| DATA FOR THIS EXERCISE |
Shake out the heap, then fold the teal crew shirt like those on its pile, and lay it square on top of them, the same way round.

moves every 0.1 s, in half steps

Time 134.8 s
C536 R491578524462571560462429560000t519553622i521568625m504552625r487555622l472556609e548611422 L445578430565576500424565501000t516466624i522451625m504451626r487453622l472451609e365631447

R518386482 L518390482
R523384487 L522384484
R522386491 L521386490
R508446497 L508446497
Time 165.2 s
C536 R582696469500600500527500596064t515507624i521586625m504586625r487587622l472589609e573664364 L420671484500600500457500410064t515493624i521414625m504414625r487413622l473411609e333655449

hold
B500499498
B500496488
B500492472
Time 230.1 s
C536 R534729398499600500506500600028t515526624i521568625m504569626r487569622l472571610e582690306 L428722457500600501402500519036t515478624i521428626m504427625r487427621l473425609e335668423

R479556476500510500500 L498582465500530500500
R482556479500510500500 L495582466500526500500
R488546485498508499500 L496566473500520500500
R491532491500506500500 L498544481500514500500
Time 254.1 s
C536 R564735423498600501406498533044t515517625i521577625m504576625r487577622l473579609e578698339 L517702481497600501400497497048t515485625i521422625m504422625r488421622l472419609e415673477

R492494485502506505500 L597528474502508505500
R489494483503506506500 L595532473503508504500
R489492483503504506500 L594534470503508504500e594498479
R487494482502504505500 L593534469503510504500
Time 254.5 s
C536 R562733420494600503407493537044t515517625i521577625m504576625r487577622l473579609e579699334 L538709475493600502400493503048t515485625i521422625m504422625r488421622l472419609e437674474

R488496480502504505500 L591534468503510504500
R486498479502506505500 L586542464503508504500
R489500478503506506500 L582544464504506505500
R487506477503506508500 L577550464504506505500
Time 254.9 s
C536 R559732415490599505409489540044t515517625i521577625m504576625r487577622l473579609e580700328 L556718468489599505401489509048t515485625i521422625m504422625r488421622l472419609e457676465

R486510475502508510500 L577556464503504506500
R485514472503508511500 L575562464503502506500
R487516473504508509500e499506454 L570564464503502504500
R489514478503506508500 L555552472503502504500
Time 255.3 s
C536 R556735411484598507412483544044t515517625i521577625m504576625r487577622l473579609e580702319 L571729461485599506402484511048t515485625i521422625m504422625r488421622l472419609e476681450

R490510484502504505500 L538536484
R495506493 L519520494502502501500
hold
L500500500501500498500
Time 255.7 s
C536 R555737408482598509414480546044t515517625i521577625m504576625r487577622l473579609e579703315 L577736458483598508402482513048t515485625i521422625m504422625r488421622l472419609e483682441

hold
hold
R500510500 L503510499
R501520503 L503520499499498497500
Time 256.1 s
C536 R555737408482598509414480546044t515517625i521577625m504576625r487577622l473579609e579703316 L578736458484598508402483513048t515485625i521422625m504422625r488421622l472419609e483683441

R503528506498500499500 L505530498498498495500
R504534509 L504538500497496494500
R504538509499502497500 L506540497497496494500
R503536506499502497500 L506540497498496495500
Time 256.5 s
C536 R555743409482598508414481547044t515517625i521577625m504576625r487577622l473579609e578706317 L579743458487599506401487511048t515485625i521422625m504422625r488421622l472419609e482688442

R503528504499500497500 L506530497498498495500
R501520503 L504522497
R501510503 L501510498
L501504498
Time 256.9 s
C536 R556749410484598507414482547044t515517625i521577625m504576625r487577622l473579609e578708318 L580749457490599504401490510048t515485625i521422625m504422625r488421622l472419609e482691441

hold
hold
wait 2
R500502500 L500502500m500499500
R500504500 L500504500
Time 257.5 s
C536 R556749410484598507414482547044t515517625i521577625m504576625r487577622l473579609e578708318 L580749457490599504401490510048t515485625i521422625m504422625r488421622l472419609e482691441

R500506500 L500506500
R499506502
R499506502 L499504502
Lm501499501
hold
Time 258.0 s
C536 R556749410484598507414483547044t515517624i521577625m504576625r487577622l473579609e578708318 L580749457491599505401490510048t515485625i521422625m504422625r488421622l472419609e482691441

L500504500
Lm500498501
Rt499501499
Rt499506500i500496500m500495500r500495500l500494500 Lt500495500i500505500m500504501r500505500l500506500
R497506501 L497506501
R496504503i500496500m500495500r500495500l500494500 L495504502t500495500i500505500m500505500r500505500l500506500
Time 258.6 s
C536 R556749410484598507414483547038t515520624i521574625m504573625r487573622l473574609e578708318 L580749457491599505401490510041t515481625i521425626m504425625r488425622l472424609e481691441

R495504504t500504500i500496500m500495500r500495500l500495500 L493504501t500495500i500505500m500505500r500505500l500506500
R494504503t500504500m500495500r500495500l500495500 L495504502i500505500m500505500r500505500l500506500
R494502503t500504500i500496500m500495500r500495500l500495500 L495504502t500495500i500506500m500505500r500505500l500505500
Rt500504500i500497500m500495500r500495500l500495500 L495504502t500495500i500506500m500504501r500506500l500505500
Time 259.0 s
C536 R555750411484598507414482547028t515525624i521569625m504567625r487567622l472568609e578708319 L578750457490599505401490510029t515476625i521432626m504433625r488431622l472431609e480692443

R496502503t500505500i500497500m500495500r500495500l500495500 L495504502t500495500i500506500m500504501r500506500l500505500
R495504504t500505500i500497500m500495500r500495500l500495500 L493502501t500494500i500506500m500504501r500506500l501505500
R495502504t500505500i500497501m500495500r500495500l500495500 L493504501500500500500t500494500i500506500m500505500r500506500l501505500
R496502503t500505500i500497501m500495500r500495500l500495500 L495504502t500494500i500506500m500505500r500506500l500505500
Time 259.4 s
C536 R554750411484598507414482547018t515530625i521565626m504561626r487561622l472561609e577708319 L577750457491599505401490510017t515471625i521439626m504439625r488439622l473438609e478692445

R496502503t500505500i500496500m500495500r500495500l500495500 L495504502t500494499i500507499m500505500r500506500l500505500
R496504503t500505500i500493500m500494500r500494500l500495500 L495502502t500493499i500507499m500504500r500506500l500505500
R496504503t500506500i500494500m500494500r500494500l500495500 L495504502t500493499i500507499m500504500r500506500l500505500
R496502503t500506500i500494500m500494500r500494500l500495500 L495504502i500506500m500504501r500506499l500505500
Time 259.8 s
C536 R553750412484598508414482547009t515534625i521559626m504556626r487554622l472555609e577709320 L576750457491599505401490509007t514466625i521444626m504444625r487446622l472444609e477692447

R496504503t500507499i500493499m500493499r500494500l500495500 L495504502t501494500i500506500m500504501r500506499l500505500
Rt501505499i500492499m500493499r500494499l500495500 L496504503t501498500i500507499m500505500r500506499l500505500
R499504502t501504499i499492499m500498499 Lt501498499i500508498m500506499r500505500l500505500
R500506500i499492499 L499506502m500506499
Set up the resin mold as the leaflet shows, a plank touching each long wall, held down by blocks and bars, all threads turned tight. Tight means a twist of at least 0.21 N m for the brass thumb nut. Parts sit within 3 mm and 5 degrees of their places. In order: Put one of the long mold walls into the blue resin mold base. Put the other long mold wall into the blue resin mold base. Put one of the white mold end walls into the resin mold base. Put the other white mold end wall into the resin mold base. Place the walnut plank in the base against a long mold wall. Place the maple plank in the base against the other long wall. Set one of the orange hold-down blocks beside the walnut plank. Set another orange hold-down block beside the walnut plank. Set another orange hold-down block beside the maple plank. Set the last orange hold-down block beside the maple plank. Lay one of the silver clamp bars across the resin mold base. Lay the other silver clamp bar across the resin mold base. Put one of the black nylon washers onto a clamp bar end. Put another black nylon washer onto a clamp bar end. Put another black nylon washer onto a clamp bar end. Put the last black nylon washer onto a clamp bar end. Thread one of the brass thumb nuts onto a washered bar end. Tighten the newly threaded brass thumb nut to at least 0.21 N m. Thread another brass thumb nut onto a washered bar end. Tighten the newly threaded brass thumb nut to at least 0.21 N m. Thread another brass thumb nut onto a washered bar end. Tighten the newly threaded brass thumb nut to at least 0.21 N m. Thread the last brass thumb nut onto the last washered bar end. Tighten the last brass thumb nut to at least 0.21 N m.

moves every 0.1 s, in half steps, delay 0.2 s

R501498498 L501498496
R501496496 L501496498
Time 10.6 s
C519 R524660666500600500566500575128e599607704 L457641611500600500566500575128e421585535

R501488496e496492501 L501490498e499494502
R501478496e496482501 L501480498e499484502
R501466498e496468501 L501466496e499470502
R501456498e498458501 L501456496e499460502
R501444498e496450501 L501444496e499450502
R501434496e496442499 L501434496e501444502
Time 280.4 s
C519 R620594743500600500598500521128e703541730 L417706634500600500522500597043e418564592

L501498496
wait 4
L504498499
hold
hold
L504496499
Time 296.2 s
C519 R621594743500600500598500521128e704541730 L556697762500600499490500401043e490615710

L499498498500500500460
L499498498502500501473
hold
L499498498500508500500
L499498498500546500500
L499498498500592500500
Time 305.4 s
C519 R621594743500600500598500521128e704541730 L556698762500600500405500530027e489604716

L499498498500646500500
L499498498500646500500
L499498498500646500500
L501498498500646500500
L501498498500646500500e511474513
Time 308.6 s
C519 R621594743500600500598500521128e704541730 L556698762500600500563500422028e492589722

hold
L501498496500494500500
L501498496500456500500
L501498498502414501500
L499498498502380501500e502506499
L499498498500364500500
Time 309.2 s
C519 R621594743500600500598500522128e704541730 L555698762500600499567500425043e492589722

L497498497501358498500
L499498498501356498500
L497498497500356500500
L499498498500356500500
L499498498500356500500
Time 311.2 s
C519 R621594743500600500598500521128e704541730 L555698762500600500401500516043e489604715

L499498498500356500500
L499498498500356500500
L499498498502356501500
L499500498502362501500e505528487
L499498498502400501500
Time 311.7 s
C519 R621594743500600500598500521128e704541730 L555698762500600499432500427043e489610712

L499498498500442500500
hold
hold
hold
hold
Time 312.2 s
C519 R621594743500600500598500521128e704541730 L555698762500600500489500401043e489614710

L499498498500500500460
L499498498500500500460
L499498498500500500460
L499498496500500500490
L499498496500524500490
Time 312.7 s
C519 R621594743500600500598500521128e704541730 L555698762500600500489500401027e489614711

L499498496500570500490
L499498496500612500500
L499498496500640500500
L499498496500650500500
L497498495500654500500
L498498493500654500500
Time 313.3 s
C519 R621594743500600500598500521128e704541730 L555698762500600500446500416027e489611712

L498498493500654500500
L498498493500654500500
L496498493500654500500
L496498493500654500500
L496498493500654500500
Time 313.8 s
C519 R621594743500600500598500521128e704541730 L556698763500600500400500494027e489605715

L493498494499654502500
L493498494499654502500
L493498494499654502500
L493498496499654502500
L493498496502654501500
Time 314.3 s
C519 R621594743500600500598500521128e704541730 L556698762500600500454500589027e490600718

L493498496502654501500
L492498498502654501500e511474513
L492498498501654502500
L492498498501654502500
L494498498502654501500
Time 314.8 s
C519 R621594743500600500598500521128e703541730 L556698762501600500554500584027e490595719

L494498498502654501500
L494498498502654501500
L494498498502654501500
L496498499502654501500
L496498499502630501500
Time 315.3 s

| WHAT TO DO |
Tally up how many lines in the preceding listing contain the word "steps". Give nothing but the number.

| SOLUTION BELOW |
2